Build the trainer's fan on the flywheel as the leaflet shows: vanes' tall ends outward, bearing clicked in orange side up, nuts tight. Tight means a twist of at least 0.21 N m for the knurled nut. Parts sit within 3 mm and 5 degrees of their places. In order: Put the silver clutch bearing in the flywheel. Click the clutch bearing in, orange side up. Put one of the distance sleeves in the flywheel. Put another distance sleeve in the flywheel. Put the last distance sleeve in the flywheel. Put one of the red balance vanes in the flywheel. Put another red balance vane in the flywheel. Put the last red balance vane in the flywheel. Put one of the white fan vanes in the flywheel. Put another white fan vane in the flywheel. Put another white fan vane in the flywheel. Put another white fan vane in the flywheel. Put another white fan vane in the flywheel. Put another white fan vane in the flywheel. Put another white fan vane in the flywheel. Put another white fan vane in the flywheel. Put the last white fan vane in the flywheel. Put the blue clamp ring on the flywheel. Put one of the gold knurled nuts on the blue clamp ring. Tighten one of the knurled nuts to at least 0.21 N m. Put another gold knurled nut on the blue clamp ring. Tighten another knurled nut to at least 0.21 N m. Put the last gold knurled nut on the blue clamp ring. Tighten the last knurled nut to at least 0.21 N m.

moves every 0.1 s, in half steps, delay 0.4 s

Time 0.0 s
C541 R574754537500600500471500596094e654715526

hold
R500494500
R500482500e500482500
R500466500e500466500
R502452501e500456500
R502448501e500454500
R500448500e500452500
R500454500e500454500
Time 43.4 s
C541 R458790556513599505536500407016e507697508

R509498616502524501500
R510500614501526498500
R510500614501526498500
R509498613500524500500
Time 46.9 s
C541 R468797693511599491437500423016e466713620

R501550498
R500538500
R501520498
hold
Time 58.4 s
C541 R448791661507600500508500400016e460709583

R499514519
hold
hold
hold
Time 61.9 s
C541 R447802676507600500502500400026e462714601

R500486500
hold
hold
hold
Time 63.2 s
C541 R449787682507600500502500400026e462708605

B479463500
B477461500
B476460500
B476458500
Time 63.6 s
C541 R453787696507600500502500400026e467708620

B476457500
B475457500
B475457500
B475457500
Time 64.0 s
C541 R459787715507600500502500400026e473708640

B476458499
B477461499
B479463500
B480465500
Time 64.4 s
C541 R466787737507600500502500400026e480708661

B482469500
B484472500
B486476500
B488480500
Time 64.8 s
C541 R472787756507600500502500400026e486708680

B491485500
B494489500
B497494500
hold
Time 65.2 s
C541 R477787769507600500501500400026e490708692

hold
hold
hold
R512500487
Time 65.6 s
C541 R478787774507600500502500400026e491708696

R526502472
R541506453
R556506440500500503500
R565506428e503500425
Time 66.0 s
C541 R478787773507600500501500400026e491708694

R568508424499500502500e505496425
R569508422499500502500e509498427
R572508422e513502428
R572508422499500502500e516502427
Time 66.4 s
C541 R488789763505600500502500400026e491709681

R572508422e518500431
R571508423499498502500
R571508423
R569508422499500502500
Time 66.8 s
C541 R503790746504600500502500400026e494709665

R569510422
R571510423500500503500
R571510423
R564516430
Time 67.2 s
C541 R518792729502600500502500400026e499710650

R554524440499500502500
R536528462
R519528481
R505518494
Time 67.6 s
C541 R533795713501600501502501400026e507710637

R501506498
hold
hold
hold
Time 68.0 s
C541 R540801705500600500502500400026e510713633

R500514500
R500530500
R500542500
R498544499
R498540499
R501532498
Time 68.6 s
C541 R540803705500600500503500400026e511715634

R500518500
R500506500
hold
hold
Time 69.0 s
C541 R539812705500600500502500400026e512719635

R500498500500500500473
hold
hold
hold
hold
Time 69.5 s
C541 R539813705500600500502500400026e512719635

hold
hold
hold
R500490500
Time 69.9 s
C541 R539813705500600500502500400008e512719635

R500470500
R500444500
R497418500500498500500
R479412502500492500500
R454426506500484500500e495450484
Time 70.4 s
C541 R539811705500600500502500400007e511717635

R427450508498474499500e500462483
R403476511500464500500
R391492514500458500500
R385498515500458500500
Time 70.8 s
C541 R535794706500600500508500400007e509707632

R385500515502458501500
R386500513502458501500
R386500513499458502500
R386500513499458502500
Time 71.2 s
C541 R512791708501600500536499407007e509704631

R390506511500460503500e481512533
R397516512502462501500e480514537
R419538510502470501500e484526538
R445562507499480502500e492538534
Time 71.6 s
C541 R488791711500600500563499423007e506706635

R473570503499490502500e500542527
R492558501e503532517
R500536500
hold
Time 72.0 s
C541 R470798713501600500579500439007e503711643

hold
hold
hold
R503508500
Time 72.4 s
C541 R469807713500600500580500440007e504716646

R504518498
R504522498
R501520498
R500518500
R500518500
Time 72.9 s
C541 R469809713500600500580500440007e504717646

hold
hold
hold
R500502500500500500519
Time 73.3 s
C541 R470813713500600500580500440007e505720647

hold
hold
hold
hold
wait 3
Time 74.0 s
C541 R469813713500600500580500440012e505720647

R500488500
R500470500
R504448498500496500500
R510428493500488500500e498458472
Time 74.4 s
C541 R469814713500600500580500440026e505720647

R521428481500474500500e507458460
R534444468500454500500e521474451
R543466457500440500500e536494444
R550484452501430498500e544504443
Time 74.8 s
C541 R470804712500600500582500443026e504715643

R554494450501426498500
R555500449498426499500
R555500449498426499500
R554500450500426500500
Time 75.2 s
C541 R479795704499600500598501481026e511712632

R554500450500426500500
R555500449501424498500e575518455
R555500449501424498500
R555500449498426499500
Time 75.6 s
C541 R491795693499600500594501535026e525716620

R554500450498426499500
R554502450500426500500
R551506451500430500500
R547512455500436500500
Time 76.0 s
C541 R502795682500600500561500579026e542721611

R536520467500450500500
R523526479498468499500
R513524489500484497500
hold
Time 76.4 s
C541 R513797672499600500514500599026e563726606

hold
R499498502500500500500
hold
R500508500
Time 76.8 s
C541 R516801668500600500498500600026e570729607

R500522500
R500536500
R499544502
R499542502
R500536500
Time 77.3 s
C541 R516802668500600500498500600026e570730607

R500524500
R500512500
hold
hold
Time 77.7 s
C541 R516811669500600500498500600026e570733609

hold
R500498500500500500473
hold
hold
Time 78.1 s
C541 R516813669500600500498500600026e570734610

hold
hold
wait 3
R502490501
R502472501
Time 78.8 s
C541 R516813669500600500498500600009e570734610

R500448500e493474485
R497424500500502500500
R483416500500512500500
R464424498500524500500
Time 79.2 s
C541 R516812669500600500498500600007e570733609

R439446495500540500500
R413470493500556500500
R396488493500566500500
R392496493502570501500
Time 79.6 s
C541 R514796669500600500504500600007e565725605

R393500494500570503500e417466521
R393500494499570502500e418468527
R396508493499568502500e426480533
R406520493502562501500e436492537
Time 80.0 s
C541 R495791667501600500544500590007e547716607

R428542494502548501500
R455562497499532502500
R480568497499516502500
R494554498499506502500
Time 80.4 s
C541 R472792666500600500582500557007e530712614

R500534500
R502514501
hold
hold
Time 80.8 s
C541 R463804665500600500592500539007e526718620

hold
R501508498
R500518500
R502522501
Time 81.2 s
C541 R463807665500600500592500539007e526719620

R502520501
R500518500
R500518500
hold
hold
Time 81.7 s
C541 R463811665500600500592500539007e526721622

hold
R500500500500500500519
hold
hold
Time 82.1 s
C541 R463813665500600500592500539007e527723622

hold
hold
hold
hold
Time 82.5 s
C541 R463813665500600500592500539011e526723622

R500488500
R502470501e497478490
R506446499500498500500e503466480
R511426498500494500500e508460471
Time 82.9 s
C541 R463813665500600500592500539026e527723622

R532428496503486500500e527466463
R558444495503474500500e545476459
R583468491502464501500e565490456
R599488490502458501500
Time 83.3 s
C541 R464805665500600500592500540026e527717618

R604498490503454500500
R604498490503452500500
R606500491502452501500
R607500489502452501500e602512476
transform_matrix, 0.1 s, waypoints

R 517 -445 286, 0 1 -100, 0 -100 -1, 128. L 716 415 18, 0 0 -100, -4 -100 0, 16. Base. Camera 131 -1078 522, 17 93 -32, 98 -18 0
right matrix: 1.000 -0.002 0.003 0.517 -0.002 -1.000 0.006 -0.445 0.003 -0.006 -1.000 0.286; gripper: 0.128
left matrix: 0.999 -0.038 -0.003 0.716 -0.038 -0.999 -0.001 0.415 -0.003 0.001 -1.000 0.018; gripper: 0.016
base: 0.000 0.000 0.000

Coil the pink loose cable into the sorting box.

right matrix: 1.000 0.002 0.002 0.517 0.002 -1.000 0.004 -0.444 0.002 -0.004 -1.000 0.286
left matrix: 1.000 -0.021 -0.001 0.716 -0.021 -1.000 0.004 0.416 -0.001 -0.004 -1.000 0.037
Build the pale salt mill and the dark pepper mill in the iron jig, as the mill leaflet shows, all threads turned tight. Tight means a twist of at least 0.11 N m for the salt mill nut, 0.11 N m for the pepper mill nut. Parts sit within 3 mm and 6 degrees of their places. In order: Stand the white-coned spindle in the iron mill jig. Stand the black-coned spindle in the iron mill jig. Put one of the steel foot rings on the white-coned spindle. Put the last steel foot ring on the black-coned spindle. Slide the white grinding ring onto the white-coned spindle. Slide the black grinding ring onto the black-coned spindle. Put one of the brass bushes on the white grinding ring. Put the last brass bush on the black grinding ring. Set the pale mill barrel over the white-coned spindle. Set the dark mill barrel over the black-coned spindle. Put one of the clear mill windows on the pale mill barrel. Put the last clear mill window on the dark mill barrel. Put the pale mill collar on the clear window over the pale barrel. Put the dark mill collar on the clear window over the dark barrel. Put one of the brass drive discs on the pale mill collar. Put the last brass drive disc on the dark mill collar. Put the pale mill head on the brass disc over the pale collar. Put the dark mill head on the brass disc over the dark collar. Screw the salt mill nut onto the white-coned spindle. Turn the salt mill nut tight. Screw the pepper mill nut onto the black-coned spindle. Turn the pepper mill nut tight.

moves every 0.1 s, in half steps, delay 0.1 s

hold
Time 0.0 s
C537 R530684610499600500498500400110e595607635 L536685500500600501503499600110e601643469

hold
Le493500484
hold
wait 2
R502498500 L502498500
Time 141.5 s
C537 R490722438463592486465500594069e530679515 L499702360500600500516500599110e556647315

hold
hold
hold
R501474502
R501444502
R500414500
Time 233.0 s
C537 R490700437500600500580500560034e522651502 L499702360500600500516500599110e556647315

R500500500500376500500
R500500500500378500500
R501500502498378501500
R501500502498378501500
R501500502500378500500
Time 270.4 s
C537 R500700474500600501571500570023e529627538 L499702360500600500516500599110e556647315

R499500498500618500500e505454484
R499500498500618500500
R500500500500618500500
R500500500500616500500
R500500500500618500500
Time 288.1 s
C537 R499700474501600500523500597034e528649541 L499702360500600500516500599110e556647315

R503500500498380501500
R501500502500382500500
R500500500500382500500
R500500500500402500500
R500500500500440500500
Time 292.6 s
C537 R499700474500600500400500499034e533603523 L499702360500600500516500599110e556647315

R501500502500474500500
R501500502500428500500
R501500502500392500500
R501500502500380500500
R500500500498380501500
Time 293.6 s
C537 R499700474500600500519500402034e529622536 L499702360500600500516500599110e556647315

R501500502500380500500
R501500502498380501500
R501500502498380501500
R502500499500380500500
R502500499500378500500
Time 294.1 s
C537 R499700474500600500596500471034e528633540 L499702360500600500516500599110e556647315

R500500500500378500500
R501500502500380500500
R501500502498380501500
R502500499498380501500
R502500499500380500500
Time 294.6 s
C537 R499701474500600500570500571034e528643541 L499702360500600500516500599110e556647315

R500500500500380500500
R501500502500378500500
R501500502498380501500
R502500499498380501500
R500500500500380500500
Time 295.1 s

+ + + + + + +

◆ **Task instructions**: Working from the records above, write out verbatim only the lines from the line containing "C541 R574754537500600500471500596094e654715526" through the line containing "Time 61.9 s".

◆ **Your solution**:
C541 R574754537500600500471500596094e654715526

hold
R500494500
R500482500e500482500
R500466500e500466500
R502452501e500456500
R502448501e500454500
R500448500e500452500
R500454500e500454500
Time 43.4 s
C541 R458790556513599505536500407016e507697508

R509498616502524501500
R510500614501526498500
R510500614501526498500
R509498613500524500500
Time 46.9 s
C541 R468797693511599491437500423016e466713620

R501550498
R500538500
R501520498
hold
Time 58.4 s
C541 R448791661507600500508500400016e460709583

R499514519
hold
hold
hold
Time 61.9 s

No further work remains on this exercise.